In addition to these:
int print_level
: Set print level.Level 1: Print iteration count and the relative improvement in the objective function value between iterations.
Level 2: Level 1 and print best input values, as well as objective function values.
Level 3: Level 2 and print full matrix \(X\).
Examples¶
Ackley Function¶
Code to run this example is given below.
Armadillo (Click to show/hide)
#define OPTIM_ENABLE_ARMA_WRAPPERS
#include "optim.hpp"
#define OPTIM_PI 3.14159265358979
double
ackley_fn(const arma::vec& vals_inp, arma::vec* grad_out, void* opt_data)
{
const double x = vals_inp(0);
const double y = vals_inp(1);
double obj_val = 20 + std::exp(1) - 20*std::exp( -0.2*std::sqrt(0.5*(x*x + y*y)) ) - std::exp( 0.5*(std::cos(2 * OPTIM_PI * x) + std::cos(2 * OPTIM_PI * y)) );
return obj_val;
}
int main()
{
arma::vec x = arma::ones(2,1) + 1.0; // initial values: (2,2)

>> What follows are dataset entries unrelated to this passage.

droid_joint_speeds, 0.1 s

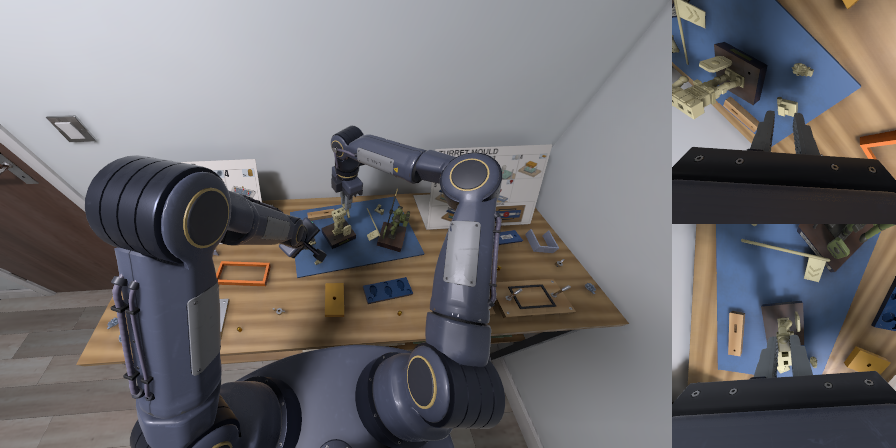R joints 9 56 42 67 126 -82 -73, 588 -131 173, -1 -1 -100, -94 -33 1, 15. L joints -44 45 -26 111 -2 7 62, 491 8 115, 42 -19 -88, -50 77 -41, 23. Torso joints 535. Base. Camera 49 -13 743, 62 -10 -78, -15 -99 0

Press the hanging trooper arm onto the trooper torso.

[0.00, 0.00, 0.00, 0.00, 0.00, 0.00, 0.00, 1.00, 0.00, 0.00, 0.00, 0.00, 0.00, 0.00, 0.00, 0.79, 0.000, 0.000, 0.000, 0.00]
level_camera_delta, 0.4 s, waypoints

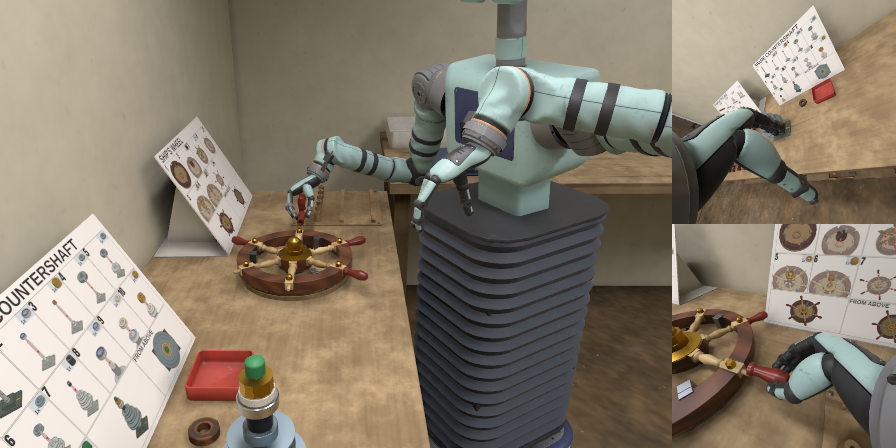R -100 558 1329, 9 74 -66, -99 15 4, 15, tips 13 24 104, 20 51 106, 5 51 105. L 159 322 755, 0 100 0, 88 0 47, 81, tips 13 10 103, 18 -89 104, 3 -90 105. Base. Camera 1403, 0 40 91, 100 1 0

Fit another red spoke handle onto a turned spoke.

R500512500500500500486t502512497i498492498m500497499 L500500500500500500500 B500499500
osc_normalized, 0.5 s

bool success = optim::pso(x, ackley_fn, nullptr);
if (success) {
std::cout << "pso: Ackley test completed successfully." << std::endl;
} else {
std::cout << "pso: Ackley test completed unsuccessfully." << std::endl;
}
arma::cout << "pso: solution to Ackley test:\n" << x << arma::endl;
return 0;
}
Eigen (Click to show/hide)
#define OPTIM_ENABLE_EIGEN_WRAPPERS
#include "optim.hpp"
#define OPTIM_PI 3.14159265358979
double
ackley_fn(const Eigen::VectorXd& vals_inp, Eigen::VectorXd* grad_out, void* opt_data)
{
const double x = vals_inp(0);
const double y = vals_inp(1);
double obj_val = 20 + std::exp(1) - 20*std::exp( -0.2*std::sqrt(0.5*(x*x + y*y)) ) - std::exp( 0.5*(std::cos(2 * OPTIM_PI * x) + std::cos(2 * OPTIM_PI * y)) );
return obj_val;
}
int main()
{
Eigen::VectorXd x = 2.0 * Eigen::VectorXd::Ones(2); // initial values: (2,2)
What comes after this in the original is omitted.